Persia, A brief history

Persia, the country has always been known to its own people as Iran (land of the Aryans), although for centuries it was referred to as Persia (Pars or Fars, a province in southern Iran) by the Europeans, mainly due to the writings of Greek historians. In 1935 the Government specified that it should be called Iran; however, in 1949 they allowed both names to be used. 


Most people today, know Persia or Iran through its carpets, its caviar, and its costly war with its neighbor Iraq, or through its importance as one of the world's major oil-producing nations. Yet, Persia has one of the richest and oldest cultures in the world.  

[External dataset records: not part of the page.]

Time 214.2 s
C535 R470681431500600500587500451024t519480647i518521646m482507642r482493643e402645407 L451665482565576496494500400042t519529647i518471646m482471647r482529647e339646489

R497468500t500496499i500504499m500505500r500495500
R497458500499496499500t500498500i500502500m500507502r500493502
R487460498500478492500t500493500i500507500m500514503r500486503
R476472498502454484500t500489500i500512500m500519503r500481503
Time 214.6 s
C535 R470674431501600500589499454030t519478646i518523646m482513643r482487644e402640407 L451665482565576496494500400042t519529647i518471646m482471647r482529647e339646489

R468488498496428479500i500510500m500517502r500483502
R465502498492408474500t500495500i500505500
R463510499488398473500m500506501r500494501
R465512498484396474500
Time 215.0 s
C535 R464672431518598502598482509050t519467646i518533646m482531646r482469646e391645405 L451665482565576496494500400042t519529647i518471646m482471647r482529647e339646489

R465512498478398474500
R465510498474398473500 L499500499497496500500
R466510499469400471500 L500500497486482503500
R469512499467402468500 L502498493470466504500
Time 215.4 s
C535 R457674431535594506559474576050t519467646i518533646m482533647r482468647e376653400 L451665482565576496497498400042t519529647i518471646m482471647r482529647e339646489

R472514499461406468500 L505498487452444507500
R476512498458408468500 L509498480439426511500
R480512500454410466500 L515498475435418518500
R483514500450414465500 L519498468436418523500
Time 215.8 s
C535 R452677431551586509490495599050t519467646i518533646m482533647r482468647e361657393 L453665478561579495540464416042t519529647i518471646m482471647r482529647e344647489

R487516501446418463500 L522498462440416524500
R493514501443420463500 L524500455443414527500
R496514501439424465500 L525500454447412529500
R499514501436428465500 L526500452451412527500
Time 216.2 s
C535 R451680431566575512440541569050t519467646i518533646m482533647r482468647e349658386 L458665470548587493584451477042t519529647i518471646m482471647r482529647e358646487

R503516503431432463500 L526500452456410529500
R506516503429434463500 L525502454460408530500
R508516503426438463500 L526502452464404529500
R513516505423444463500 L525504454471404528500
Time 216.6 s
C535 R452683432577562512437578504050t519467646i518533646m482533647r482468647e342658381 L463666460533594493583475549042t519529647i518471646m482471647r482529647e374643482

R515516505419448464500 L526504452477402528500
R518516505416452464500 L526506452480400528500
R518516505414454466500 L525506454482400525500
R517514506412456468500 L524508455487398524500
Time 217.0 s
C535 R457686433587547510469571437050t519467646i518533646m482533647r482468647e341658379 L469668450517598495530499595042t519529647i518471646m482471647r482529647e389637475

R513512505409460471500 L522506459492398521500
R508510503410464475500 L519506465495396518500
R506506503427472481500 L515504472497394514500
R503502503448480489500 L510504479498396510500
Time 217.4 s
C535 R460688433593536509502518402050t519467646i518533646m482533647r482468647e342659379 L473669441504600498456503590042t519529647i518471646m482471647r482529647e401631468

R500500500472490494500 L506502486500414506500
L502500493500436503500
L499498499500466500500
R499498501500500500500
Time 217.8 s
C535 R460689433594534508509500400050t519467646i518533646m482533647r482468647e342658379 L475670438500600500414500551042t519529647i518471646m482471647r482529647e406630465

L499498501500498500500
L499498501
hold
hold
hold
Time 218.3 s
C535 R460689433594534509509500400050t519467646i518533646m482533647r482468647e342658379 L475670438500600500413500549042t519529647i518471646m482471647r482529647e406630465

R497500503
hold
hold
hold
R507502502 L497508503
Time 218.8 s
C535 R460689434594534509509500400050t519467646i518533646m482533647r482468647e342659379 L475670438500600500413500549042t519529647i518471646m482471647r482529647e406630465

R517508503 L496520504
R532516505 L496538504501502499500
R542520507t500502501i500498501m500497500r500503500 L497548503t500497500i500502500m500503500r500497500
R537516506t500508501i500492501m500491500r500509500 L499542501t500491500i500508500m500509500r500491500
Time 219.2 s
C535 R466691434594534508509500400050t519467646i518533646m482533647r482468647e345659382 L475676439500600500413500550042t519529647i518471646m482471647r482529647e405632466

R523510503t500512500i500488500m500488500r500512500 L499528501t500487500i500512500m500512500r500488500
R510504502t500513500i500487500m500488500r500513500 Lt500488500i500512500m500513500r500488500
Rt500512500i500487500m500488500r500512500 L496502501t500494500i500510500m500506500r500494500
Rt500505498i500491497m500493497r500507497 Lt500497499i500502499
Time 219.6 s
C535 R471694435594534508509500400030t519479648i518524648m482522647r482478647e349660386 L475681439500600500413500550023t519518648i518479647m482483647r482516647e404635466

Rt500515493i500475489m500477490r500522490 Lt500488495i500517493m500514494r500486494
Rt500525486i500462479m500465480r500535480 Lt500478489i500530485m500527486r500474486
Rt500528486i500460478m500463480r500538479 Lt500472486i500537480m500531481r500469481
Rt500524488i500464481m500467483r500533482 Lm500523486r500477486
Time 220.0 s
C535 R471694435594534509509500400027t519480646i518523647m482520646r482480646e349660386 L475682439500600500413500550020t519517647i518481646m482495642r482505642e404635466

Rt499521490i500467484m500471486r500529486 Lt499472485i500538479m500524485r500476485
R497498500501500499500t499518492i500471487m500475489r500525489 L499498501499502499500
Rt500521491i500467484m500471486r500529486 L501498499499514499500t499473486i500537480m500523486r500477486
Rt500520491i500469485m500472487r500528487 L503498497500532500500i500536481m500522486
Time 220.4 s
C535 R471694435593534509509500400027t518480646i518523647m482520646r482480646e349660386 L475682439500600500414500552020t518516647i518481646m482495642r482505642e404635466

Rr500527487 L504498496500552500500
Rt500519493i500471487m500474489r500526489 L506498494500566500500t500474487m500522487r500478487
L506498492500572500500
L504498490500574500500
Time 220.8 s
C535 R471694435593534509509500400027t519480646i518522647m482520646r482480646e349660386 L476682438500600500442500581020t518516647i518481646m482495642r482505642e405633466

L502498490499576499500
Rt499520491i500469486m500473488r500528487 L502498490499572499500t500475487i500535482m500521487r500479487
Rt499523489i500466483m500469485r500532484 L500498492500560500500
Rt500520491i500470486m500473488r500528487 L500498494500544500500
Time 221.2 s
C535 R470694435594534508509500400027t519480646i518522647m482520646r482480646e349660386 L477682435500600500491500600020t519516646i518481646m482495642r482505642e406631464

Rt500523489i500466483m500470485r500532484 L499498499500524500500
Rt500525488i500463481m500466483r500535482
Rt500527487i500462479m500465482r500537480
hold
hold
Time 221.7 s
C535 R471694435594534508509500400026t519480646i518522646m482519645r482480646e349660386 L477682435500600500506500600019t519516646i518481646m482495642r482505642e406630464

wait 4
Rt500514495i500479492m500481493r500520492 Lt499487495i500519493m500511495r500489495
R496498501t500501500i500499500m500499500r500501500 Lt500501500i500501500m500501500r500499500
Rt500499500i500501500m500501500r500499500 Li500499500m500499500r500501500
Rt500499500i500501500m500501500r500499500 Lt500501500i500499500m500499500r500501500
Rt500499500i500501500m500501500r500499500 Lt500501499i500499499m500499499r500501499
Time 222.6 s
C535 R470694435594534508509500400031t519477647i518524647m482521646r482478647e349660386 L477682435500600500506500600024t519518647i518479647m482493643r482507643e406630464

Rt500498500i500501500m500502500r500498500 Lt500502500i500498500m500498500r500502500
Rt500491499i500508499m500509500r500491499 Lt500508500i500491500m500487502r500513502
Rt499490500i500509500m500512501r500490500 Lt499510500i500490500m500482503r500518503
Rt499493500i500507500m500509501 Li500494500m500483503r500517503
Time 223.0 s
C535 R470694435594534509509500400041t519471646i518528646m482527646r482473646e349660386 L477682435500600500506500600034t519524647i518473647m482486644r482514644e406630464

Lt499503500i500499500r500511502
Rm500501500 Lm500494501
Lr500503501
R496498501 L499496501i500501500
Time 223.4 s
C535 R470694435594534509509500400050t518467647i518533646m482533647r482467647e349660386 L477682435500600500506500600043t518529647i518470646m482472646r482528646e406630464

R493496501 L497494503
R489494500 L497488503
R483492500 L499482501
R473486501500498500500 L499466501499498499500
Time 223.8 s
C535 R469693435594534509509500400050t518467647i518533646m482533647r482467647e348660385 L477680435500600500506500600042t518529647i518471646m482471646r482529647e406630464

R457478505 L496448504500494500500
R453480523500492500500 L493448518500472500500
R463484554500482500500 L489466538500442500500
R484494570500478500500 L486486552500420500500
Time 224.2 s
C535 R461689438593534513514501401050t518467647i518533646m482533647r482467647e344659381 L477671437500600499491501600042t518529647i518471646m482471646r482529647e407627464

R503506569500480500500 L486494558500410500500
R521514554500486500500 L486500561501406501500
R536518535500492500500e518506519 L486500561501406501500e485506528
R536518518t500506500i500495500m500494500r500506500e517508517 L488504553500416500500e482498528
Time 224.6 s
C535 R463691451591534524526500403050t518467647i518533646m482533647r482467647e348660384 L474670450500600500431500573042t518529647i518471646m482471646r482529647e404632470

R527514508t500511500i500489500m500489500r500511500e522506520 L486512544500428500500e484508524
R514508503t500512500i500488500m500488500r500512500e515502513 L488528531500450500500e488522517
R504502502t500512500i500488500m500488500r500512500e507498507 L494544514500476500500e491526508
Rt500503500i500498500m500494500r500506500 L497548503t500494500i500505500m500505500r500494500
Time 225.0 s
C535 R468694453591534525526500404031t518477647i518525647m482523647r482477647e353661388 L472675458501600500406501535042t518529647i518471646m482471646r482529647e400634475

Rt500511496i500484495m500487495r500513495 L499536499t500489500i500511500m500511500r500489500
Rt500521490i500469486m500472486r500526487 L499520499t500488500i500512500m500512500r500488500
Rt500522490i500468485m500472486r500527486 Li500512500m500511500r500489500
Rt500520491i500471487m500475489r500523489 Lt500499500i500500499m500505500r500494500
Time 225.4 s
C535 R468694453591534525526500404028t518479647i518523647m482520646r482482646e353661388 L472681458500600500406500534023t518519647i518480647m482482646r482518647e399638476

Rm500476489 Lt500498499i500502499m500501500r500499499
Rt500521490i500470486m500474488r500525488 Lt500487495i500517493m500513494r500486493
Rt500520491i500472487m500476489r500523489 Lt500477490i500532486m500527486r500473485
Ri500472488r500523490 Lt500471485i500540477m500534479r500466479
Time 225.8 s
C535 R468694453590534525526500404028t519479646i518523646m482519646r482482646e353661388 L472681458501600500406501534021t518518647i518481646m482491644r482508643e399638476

For more than three thousand years Persia was a melting pot of civilizations and demographic movements between Asia and Europe. Under Cyrus the Great, it became the centre of the world's first empire. Successive invasions by the Greeks, Arabs, Mongols and Turks developed the nation's culture through rich and diverse philosophical, artistic, scientific and religious influences. 


Persia's first vigorous growth began in the Neolithic era, and by the third millennium B.C. it had developed into a civilization of great sophistication. The infiltration of the Aryan peoples into Iran during the second millennium B.C. paved that way for the Achaemenian dynasty, whose achievements were gloriously represented in the great palaces of Persepolis.


These monuments had been built to testify to the absolute power of the Achaemenian Empire, and yet they were razed to the ground in just one night by Alexander, who conquered Persia and begun the Hellenistic period. This was followed in less than two hundred years by the Parthian and then the Sassanian Empires....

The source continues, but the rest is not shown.